The hazards of anemia in pregnant women
Firstly, the occurrence of anemia during pregnancy is very common, and most cases are mild anemia, but a small proportion can be severe. The harm of anemia comes from two aspects: one is that it is harmful to the fetus, as anemia during pregnancy can affect the intellectual development of the fetus, which is very clear. Another harm comes from the mother, such as the possibility of postpartum hemorrhage or infection. If a cesarean section is performed, our hemoglobin must not be lower than 80 grams. If it is below 80 grams, a blood transfusion or intraoperative blood preparation is needed.

What is the earliest gestational week that a premature baby can survive?
Preterm infants, how many weeks can survive, first let's talk about the concept of preterm birth. The concept of preterm birth is more than 28 weeks but less than 37 weeks, this is called premature birth. However, with the improvement of neonatal resuscitation technology, in China, if it’s after 26 weeks, the vast majority of newborns can also survive. But after survival, the cost is quite high. For instance, if it's in a top-tier hospital, the cost for newborns born between 26 and 28 weeks can be around several hundred thousand yuan. So, even after some medical insurance policy reimbursements, you would still have to spend around tens of thousands of yuan on your own.
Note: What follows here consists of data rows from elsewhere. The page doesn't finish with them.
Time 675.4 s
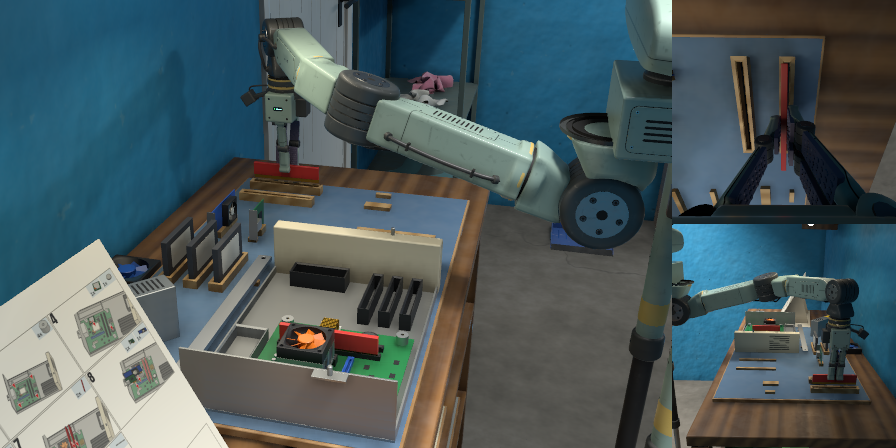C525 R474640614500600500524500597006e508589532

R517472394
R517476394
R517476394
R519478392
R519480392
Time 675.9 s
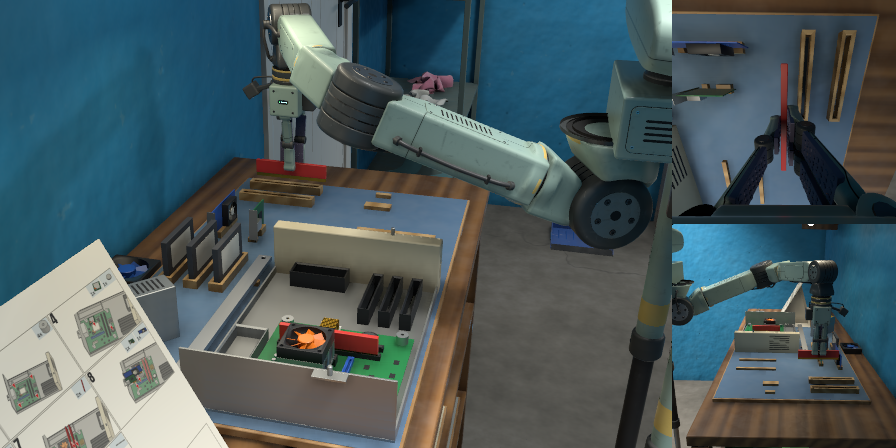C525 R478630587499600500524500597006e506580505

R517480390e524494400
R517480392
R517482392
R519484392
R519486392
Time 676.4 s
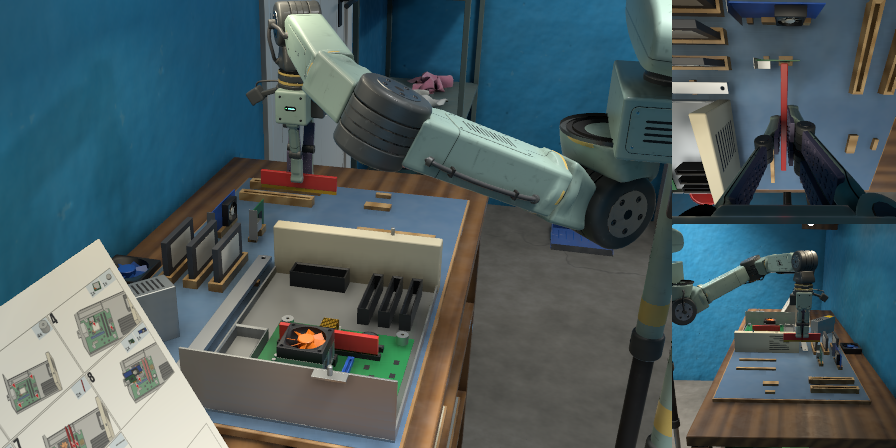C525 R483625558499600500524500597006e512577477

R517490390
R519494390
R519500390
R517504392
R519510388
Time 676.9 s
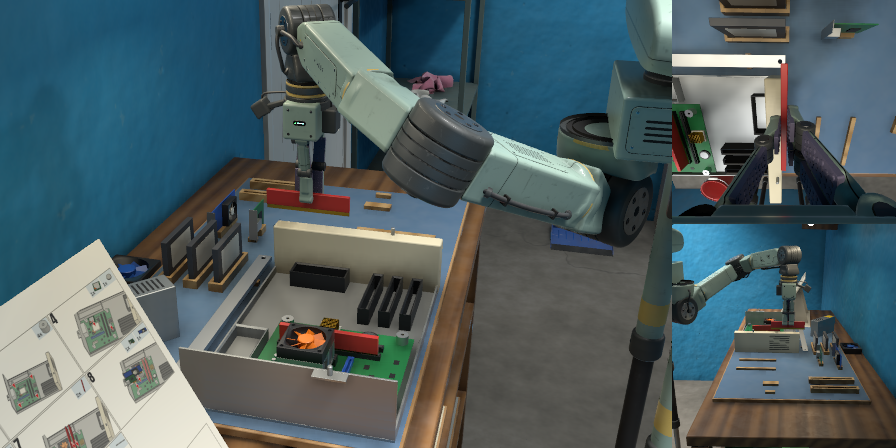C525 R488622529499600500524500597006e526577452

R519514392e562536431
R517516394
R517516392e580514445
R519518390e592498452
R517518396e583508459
The difference between postpartum hemorrhage and menstruation
The difference between postpartum hemorrhage and menstruation varies whether it is a vaginal delivery or a cesarean section. The timing of postpartum bleeding varies, and it also relates to postpartum lochia. If the bleeding occurs within 24 hours, it is called severe postpartum hemorrhage; most frequently, we encounter bleeding after 24 hours. Typically, for vaginal deliveries, bleeding occurs within seven days. In cesarean sections, due to the uterine incision, healing is needed, and the duration of bleeding varies by individual and health, commonly lasting from one to two months post-operation. Postpartum bleeding is due to incomplete healing of the uterine lining, which is different from menstrual bleeding. Menstrual bleeding is usually heavier in the initial days and the blood is dark red with a cyclic pattern. In contrast, postpartum bleeding does not have a cyclic nature; it usually consists of fresh red or dark blood, whereas menstrual bleeding typically involves dark blood.

Does ovarian teratoma affect pregnancy?
In gynecology, teratomas are a very common type of ovarian cyst. If a teratoma is discovered during the pre-pregnancy period, its size should be considered. If the teratoma is larger than five centimeters in diameter and is accompanied by abnormalities on a CT scan, it is recommended to undergo surgery before attempting to conceive. If the teratoma is very small, such as two to three centimeters in diameter, it does not affect future pregnancy. If a teratoma is discovered during early pregnancy, opinions vary. Some recommend surgical treatment after the first trimester, while others suggest a pregnancy observation plan. Teratomas during pregnancy are prone to complications such as ovarian cyst torsion, which can cause abdominal pain. Therefore, if you have a teratoma and successfully conceive, be mindful of any pain.